A: From the conversations I’ve had, radio programmers often say their hands are tied when it comes to how much local music they’re allowed to play. I’m still unclear on the exact reasoning behind that and plan to revisit those conversations. But at the core of it, I believe that if local radio made a firm commitment to playing mostly local music (say, 90 percent or more) we’d see a radical shift in the industry. The general public would be far more familiar with current local artists and begin to appreciate them in the same way they appreciate international ones. That kind of cultural shift would drive demand for local shows, boost attendance, make it more viable to run music venues and tour as a local artist, and increase the marketability of local acts for festivals. It could also reduce opposition to public funding of the arts. In my view, the flow-on effects would be significant, and it just seems like the obvious place to start.

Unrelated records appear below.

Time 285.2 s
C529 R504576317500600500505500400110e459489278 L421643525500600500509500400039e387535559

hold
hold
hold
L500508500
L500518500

Q: [What are you most proud of?]

A: My wonderful family, first and foremost. But if we’re talking music, I’m most proud of the fact that I’ve kept choosing to press on with this journey, even when I’ve had no idea what was coming next. And I say "choosing" deliberately, because it’s a decision I’ve had to make over and over again. Some weeks, some days, it’s a choice just to keep going. But staying the course has led me down a path I couldn’t have imagined a few years ago. From guest lecturing at places like Berklee and Harvard, to connecting with some of the biggest names in Hip Hop like Lupe Fiasco and Joey Bada$$, it’s all been incredibly validating. And more recently, for those who don’t know, I actually came into Hip Hop from the metal scene.

A lot of my early musical idols are still giants in that world. So when people like Misha from Periphery or Kiko from Megadeth started paying attention to my work, it was insane for me. Not just because it’s amazing in its own right, but because it represents this full circle moment for me. Like this wild, unpredictable path I’ve been walking is somehow connecting all the different stages of my life in ways I never saw coming. That kind of alignment feels profound. And it’s only come about because I didn’t give up.

Q:[If you could give one singular piece of tactile, practical advice to an African artist in the diaspora and on the continent wanting to pursue a career in music what would it be?]

A: For many of us in the diaspora, identity can be a real struggle, shaped by varying levels of disconnection from our homelands.

My advice is to embrace that discomfort, and resist the urge to gaslight yourself (or let others gaslight you) into thinking you need to fit neatly into a box or predefined archetype. Give yourself the freedom to shape your own identity and be the architect of your own culture, in whatever way feels true to you. Make music that lives in the in between, that exists in the crevices of certainty. You have no idea how many of us are out there who need to hear the stories only you can tell.